Function: qflll
Section: linear_algebra
C-Name: qflll0
Prototype: GD0,L,
Help: qflll(x,{flag=0}): LLL reduction of the vectors forming the matrix x
 (gives the unimodular transformation matrix T such that x*T is LLL-reduced). flag is
 optional, and can be 0: default, 1: assumes x is integral, 2: assumes x is
 integral, returns a partially reduced basis,
 4: assumes x is integral, returns [K,T] where K is the integer kernel of x
 and T the LLL reduced image, 5: same as 4 but x may have polynomial
 coefficients, 8: same as 0 but x may have polynomial coefficients.
Description:
 (vec, ?0):vec       lll($1)
 (vec, 1):vec        lllint($1)
 (vec, 2):vec        lllintpartial($1)
 (vec, 4):vec        lllkerim($1)
 (vec, 5):vec        lllkerimgen($1)
 (vec, 8):vec        lllgen($1)
 (vec, #small):vec   $"Bad flag in qflll"
 (vec, small):vec    qflll0($1, $2)
Doc: \idx{LLL} algorithm applied to the
 \emph{columns} of the matrix $x$. The columns of $x$ may be linearly
 dependent. The result is a unimodular transformation matrix $T$ such that $x
 \cdot T$ is an LLL-reduced basis of the lattice generated by the column
 vectors of $x$. Note that if $x$ is not of maximal rank $T$ will not be
 square. The LLL parameters are $(0.51,0.99)$, meaning that the Gram-Schmidt
 coefficients for the final basis satisfy $|\mu_{i,j}| \leq 0.51$, and the
 Lov\'{a}sz's constant is $0.99$.

 If $\fl=0$ (default), assume that $x$ has either exact (integral or
 rational) or real floating point entries. The matrix is rescaled, converted
 to integers and the behavior is then as in $\fl = 1$.

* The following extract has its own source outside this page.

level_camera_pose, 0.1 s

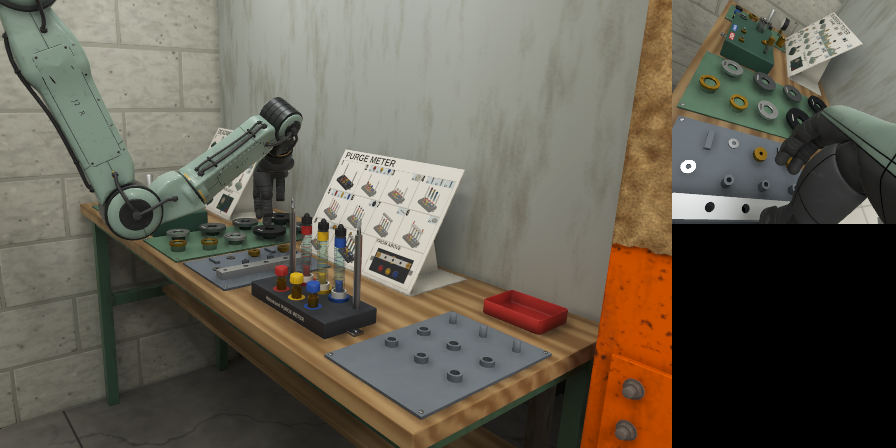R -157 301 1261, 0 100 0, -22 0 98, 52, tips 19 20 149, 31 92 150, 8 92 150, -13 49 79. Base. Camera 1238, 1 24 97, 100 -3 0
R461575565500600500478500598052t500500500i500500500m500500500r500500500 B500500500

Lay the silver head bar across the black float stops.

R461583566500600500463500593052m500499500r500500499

 If $\fl=1$, assume that $x$ is integral. Computations involving Gram-Schmidt
 vectors are approximate, with precision varying as needed (Lehmer's trick,
 as generalized by Schnorr). Adapted from Nguyen and Stehl\'e's algorithm
 and Stehl\'e's code (\kbd{fplll-1.3}).

 If $\fl=2$, $x$ should be an integer matrix whose columns are linearly
 independent. Returns a partially reduced basis for $x$, using an unpublished
 algorithm by Peter Montgomery: a basis is said to be \emph{partially reduced}
 if $|v_i \pm v_j| \geq |v_i|$ for any two distinct basis vectors $v_i, \,
 v_j$.

 This is faster than $\fl=1$, esp. when one row is huge compared
 to the other rows (knapsack-style), and should quickly produce relatively
 short vectors. The resulting basis is \emph{not} LLL-reduced in general.
 If LLL reduction is eventually desired, avoid this partial reduction:
 applying LLL to the partially reduced matrix is significantly \emph{slower}
 than starting from a knapsack-type lattice.

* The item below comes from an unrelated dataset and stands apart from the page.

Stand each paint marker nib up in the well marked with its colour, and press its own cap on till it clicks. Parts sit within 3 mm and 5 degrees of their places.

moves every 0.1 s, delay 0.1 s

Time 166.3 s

 If $\fl=4$, as $\fl=1$, returning a vector $[K, T]$ of matrices: the
 columns of $K$ represent a basis of the integer kernel of $x$
 (not LLL-reduced in general) and $T$ is the transformation
 matrix such that $x\cdot T$ is an LLL-reduced $\Z$-basis of the image
 of the matrix $x$.

 If $\fl=5$, case as case $4$, but $x$ may have polynomial coefficients.

 If $\fl=8$, same as case $0$, but $x$ may have polynomial coefficients.

Variant: Also available are \fun{GEN}{lll}{GEN x} ($\fl=0$),
 \fun{GEN}{lllint}{GEN x} ($\fl=1$), and \fun{GEN}{lllkerim}{GEN x} ($\fl=4$).